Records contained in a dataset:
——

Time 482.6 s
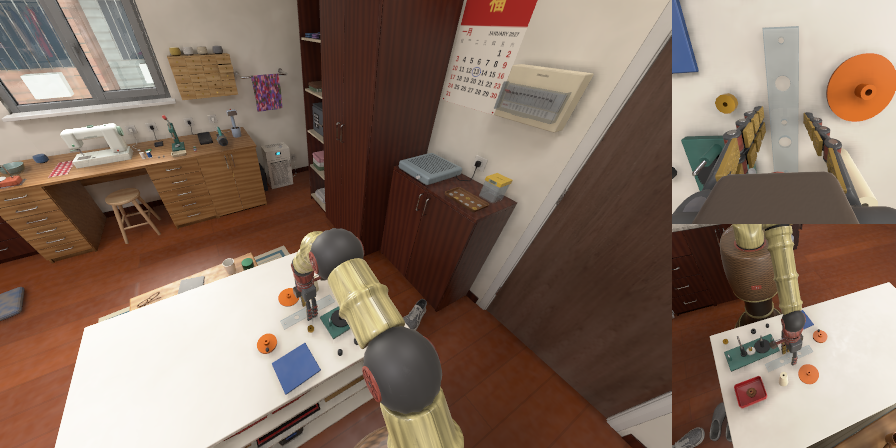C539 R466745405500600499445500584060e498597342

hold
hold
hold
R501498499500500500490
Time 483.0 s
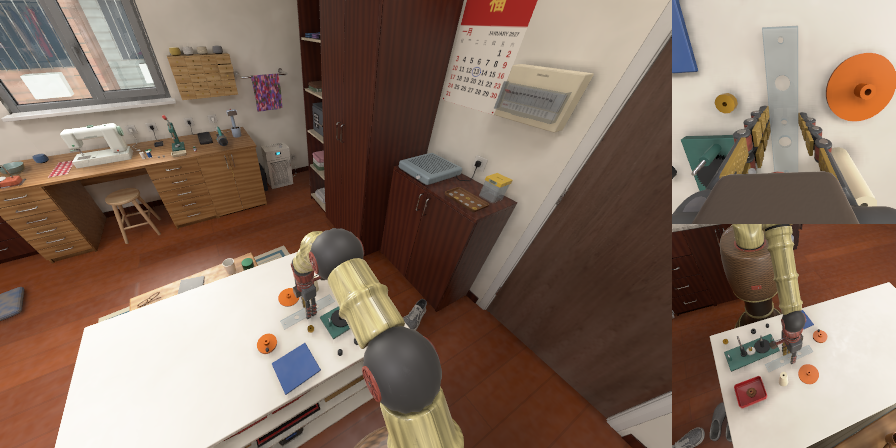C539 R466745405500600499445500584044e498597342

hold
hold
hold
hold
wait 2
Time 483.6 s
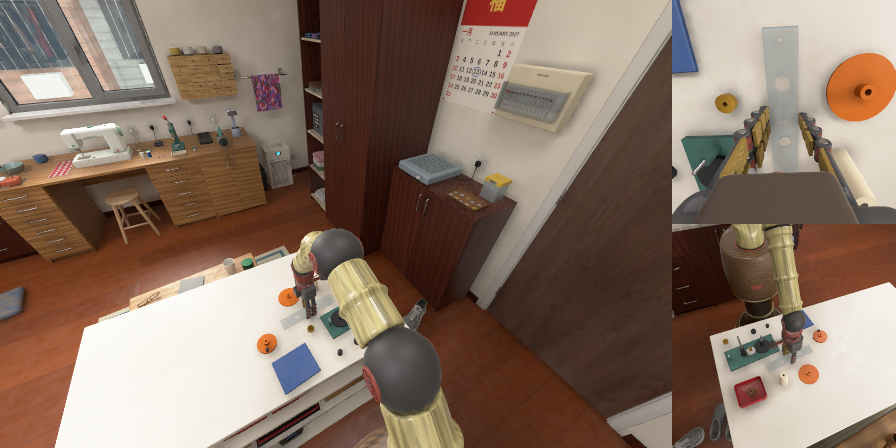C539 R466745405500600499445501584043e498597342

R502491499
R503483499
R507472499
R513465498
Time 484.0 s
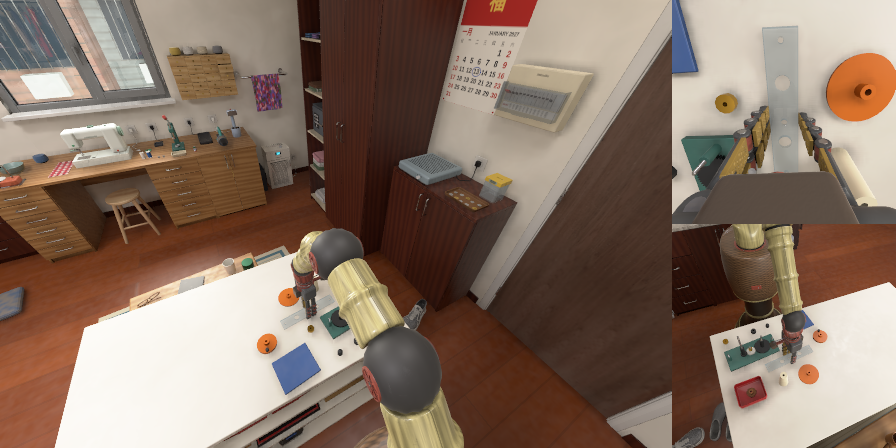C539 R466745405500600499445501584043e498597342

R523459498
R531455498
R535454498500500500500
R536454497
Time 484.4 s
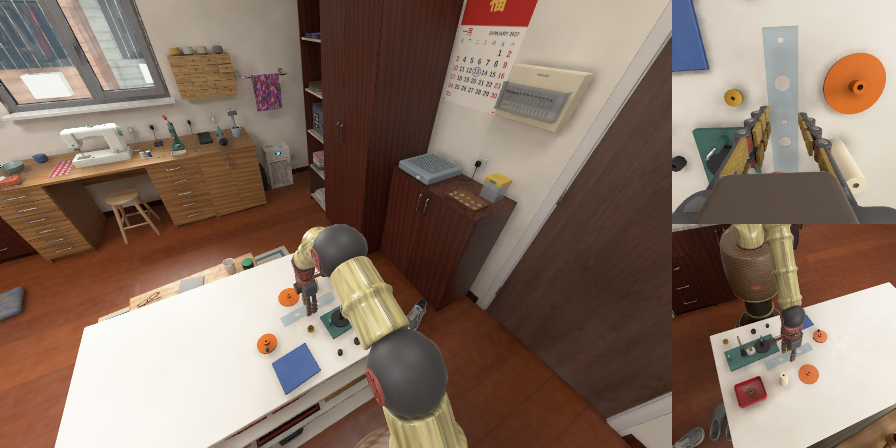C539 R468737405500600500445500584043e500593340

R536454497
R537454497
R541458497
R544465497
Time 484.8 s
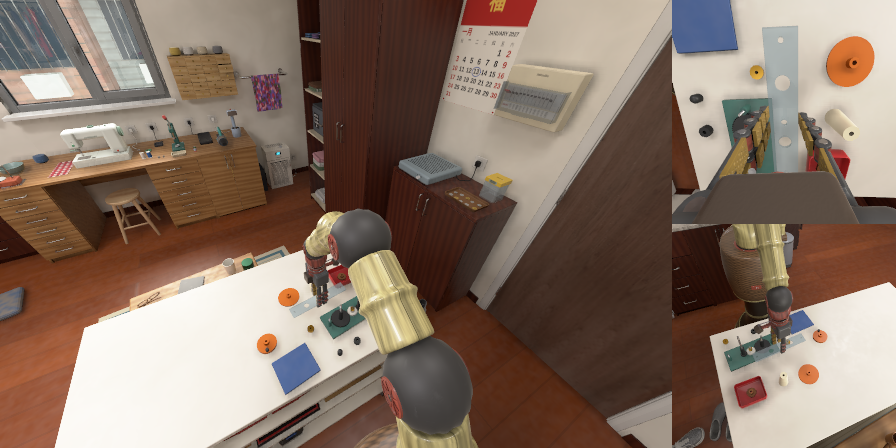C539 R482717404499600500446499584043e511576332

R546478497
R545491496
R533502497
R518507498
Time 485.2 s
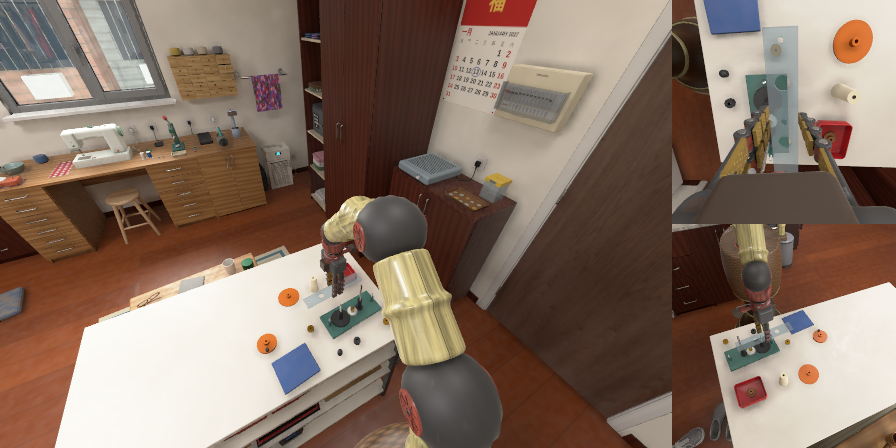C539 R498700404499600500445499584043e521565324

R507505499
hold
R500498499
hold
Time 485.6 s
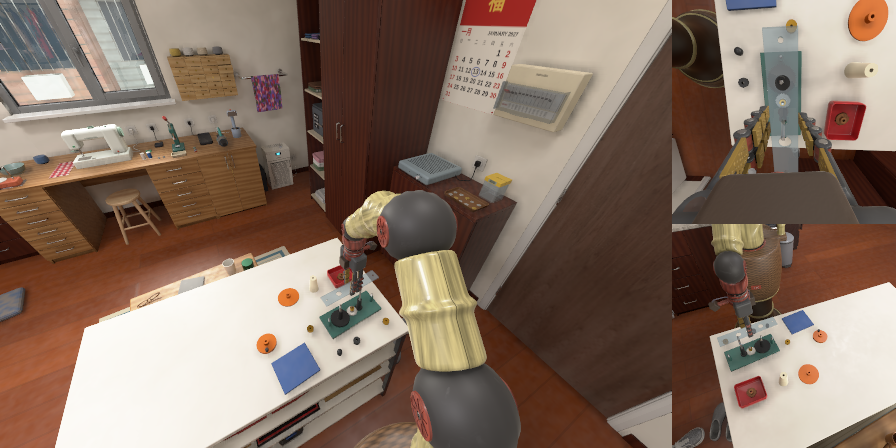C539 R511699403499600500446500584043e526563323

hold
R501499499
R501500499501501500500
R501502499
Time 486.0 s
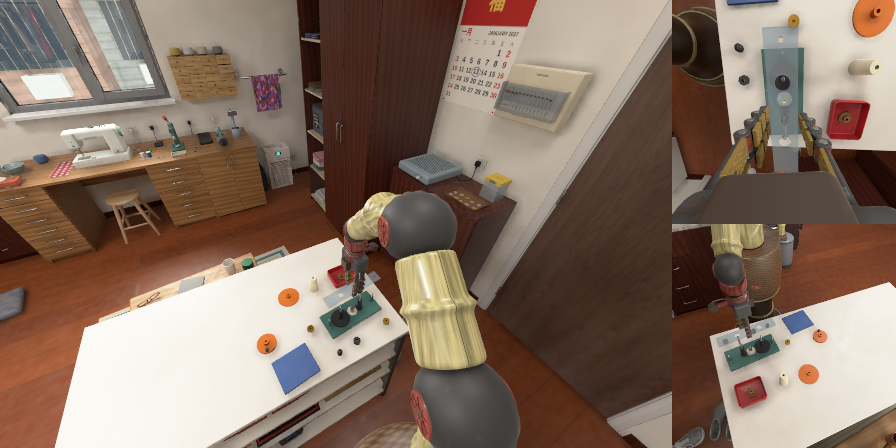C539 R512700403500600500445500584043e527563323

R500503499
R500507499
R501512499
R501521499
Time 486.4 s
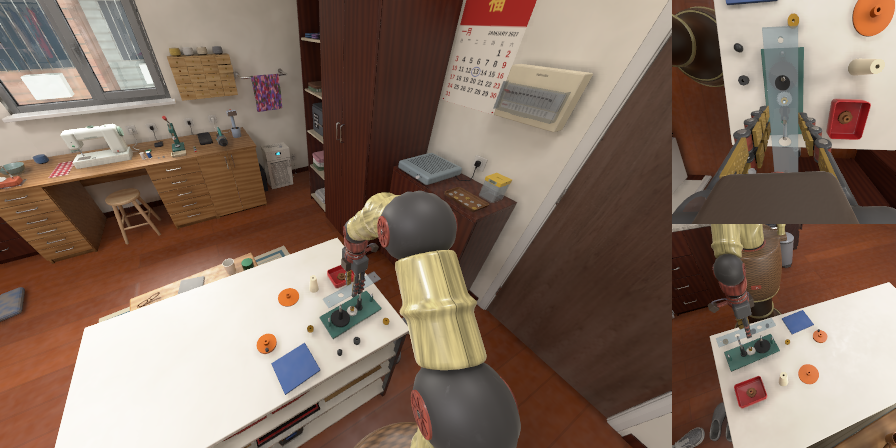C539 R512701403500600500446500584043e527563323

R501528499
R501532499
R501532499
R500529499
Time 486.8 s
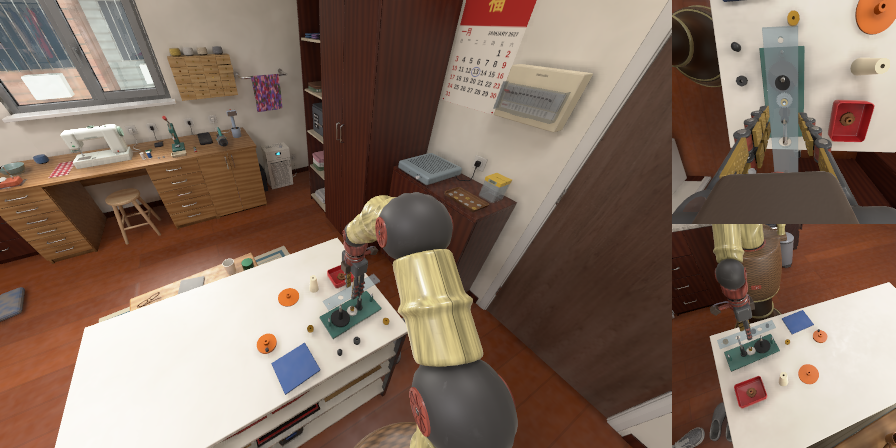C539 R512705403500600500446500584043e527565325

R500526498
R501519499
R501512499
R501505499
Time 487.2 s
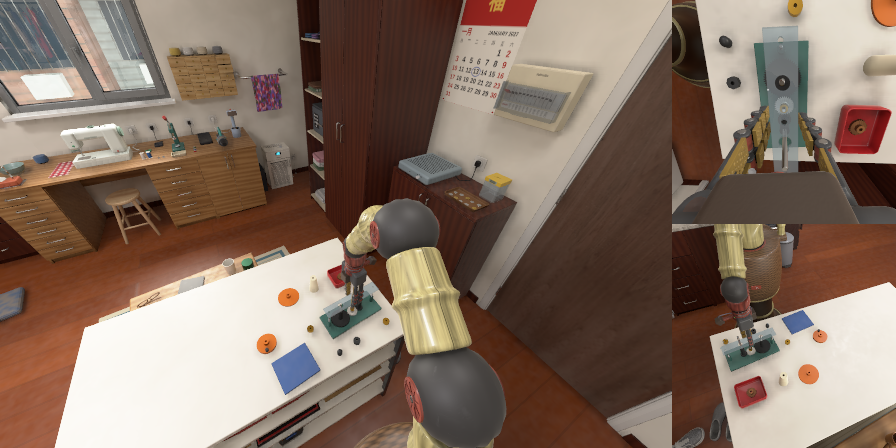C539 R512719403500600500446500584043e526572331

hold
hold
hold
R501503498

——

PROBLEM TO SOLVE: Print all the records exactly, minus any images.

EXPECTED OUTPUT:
Time 482.6 s
C539 R466745405500600499445500584060e498597342

hold
hold
hold
R501498499500500500490
Time 483.0 s
C539 R466745405500600499445500584044e498597342

hold
hold
hold
hold
wait 2
Time 483.6 s
C539 R466745405500600499445501584043e498597342

R502491499
R503483499
R507472499
R513465498
Time 484.0 s
C539 R466745405500600499445501584043e498597342

R523459498
R531455498
R535454498500500500500
R536454497
Time 484.4 s
C539 R468737405500600500445500584043e500593340

R536454497
R537454497
R541458497
R544465497
Time 484.8 s
C539 R482717404499600500446499584043e511576332

R546478497
R545491496
R533502497
R518507498
Time 485.2 s
C539 R498700404499600500445499584043e521565324

R507505499
hold
R500498499
hold
Time 485.6 s
C539 R511699403499600500446500584043e526563323

hold
R501499499
R501500499501501500500
R501502499
Time 486.0 s
C539 R512700403500600500445500584043e527563323

R500503499
R500507499
R501512499
R501521499
Time 486.4 s
C539 R512701403500600500446500584043e527563323

R501528499
R501532499
R501532499
R500529499
Time 486.8 s
C539 R512705403500600500446500584043e527565325

R500526498
R501519499
R501512499
R501505499
Time 487.2 s
C539 R512719403500600500446500584043e526572331

hold
hold
hold
R501503498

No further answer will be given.